Twitter & Facebook could be blocked in Russia over content calling for unauthorized protests, say proposals from country’s Senate



February 05, 2021


Law enforcement officers detain participants of an unauthorized rally of supporters of Alexey Navalny in Moscow. © Sputnik / Ilya Pitalev


Popular platforms such as Facebook, Twitter, and Instagram, as well as messaging services like Telegram and video site TikTok could become unavailable in Russia if they fail to ban illegal calls to participate in protests.

Alexey Pushkov, the Chairman of the Federation Council’s Commission on Information Policy, set out the tough new proposals to reporters on Thursday. According to him, the panel “considers it necessary to strengthen Russian legislation in order to stop the use of social networks mobilizing citizens for illegal actions.”

The joint statement, which Pushkov read to journalists, alleged a number of online media giants “have become a source of calls for riots, inducements to commit illegal actions – such as those that pose a threat to the lives and health of other citizens – as well as unreliable information disseminated under the guise of reliable messages.”

The commission added that, over the past two weeks, which saw thousands take to the streets of cities across Russia to call for the release of jailed opposition figure Alexey Navalny, these platforms had seen “open calls for mass riots,” and details of how to participate in them were shared widely. In addition, he argued, reports on the number of attendees at marches were inflated and there was an inaccurate portrayal of a violent police crackdown.

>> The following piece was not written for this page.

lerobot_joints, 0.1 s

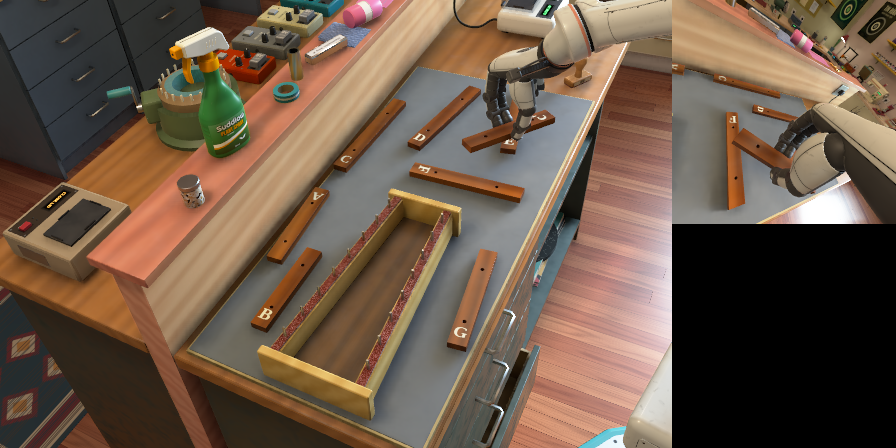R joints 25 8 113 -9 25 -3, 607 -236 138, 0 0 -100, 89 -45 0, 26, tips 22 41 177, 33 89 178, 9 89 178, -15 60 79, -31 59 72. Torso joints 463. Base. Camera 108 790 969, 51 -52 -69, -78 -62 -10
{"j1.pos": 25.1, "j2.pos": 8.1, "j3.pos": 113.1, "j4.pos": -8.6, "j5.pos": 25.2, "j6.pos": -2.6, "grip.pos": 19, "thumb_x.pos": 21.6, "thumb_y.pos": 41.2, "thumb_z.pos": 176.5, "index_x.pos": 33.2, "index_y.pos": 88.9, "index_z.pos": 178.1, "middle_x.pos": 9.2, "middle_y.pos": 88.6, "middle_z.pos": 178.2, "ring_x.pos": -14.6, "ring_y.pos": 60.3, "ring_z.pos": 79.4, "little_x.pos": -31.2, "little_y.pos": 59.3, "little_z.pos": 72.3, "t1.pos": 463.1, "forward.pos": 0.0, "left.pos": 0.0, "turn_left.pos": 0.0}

The proposals from the commission, in its words, “demand that Internet companies take the necessary measures to monitor and prevent the dissemination of any content that may be viewed as support or propaganda for unauthorized protests and violent changes in the foundations of the constitutional order of the Russian Federation.”

On Wednesday, Russian President Vladimir Putin warned that social media giants were making decisions about which content to allow, and what to censor, based on their own bottom line, rather than the social consequences. “These platforms are, of course, primarily businesses … and what is the primary concern of a business? Making a profit,” he said.

The president hinted at the possibility of stronger enforcement against illegal content shared online, saying that “we must think about it, and react to it.” However, he added, “we must not make decisions that would limit human freedoms – the freedom of choice and freedom of speech.”

Russia saw two successive weekends of mass demonstrations across the country over the past fortnight, with thousands taking to the streets to demand the release of jailed opposition figure Alexey Navalny. A number of those accused of sharing details of the protests and encouraging attendance have faced legal action in the days that have followed.

The editor of Moscow-based news website Mediazona, Sergey Smirnov, was handed a 25-day prison sentence on Wednesday for retweeting a graphic that included the timing of the planned demonstrations.